北大西洋で発生するハリケーンが最強レベルに発達する割合は、75~89年は20%だったのが、90~04年は25%に上昇。西太平洋の台風は顕著で、この間、最強レベルの割合は25%から41%に高まった。

米マサチューセッツ工科大のケリー・エマニュエル教授も先月、「過去30年間で、ハリケーンと台風が1年間に放出するパワーは倍増した。今後、ハリケーンなどによる被害が増えるだろう」と英科学誌ネイチャーに発表していた。

日本では昨年、史上最多の10個の台風が上陸し、集中豪雨も含めて死者と行方不明者は計200人を超えた。今年も今月上旬の台風14号で29人の死者・行方不明者が出るなど、被害が目立っている。
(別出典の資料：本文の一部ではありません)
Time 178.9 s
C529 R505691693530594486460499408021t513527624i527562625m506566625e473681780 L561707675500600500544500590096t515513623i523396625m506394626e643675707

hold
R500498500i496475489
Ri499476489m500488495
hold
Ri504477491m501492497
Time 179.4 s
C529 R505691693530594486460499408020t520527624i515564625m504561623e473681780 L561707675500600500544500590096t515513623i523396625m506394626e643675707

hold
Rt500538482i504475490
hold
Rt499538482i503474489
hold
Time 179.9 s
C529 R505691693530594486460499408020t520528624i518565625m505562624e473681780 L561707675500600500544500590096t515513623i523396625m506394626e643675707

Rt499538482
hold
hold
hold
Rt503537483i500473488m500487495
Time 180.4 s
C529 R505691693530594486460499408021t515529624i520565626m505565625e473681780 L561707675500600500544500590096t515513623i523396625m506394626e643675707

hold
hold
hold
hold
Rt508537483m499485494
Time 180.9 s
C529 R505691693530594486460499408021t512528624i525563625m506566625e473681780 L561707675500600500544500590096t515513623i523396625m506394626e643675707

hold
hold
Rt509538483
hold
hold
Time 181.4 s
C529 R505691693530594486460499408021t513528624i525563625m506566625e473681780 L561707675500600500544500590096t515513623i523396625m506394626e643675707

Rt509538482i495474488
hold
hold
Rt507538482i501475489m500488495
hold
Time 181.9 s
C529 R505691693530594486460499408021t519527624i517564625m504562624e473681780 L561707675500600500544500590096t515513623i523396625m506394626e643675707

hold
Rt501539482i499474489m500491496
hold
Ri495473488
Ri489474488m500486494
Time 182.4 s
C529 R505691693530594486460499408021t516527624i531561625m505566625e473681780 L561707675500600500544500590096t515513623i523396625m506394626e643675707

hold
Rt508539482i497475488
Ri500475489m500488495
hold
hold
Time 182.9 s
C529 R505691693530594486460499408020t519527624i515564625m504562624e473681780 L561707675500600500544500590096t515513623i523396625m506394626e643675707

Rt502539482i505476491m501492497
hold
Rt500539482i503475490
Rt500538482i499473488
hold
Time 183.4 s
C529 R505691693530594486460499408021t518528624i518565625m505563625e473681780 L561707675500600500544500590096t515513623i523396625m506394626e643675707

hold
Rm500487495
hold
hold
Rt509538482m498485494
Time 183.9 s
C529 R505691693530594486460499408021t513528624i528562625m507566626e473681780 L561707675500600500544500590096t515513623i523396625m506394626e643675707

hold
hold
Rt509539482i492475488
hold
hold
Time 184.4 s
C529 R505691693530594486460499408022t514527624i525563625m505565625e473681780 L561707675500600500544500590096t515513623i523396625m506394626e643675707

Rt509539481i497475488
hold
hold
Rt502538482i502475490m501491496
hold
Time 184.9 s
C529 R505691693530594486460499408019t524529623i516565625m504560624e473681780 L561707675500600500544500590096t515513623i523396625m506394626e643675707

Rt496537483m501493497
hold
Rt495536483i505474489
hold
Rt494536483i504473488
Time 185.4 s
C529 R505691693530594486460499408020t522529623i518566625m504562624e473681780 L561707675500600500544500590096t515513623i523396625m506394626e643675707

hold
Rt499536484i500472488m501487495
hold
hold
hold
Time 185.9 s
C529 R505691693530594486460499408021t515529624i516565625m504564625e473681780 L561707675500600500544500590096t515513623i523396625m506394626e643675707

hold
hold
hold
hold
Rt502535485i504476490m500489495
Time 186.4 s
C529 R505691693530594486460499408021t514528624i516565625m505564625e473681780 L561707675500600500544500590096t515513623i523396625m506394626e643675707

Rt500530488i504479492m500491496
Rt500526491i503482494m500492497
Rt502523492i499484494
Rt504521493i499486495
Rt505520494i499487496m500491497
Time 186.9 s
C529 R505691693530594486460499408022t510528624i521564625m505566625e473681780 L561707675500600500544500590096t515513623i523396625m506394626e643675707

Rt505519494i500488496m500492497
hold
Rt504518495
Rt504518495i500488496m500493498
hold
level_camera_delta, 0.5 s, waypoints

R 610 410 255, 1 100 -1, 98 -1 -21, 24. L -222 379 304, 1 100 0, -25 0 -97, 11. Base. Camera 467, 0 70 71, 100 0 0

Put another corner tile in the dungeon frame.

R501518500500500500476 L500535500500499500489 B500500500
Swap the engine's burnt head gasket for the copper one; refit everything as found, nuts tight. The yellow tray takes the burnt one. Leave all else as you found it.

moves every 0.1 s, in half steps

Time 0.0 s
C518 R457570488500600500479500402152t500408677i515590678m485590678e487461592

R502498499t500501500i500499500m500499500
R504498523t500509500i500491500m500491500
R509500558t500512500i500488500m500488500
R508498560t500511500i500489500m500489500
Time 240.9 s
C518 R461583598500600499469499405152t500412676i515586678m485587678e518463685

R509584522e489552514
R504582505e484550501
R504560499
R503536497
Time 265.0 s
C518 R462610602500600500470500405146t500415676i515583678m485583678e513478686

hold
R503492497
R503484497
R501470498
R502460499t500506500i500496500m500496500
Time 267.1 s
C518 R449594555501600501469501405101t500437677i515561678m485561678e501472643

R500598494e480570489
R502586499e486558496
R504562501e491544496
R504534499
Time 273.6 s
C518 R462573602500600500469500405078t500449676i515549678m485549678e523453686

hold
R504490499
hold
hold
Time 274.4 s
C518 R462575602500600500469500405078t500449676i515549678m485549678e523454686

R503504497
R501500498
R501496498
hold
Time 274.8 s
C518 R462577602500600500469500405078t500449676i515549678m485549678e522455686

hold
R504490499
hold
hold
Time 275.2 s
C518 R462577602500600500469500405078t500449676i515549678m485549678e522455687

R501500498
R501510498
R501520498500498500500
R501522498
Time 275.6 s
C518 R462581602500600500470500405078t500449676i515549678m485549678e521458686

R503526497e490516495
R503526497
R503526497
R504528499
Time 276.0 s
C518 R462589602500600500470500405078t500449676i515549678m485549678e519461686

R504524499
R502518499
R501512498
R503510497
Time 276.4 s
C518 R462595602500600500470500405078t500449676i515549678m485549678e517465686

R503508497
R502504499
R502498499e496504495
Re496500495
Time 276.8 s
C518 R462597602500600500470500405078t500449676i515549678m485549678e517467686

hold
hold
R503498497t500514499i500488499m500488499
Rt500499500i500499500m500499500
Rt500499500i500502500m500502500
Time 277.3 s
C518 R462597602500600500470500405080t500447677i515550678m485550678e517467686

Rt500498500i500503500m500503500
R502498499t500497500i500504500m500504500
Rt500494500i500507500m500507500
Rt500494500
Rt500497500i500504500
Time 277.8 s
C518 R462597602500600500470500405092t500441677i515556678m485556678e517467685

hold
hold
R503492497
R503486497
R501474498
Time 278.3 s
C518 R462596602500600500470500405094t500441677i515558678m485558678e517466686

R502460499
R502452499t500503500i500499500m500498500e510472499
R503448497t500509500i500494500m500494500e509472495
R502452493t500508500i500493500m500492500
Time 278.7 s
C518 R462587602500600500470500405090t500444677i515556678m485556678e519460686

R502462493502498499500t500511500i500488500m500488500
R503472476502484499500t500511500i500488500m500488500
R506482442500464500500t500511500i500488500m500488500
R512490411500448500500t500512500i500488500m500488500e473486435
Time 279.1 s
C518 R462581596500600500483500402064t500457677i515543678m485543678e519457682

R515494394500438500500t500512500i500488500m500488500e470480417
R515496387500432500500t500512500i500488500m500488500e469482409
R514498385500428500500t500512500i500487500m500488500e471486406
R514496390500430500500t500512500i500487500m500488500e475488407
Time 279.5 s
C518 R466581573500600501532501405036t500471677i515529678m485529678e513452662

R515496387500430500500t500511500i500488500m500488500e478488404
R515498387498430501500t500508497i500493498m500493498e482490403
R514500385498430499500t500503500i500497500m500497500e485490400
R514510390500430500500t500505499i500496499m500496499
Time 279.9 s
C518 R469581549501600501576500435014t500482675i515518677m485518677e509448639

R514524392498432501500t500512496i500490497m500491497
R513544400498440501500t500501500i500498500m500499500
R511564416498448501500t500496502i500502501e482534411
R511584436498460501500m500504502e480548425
「強暴化」の大きな要因は海面水温の上昇だ。ウェブスター教授らによると、北大西洋の夏の平均海面水温は過去35年間で約0.5度上昇した。NOAAも先月初め、ハリケーン発生海域の7月末の水温が例年より0.5~2度ほど高いことなどから、カテゴリー3以上のハリケーンが例年の2~3倍発生するとして「ハリケーンに弱い地域の住民と政府関係者は、準備が不可欠だ」と警告していた。

海面水温の上昇が、地球温暖化の影響かどうかについては、見方が分かれている。ウェブスター教授らは「判断するには、さらに長期的な観測が必要だ」と慎重だ。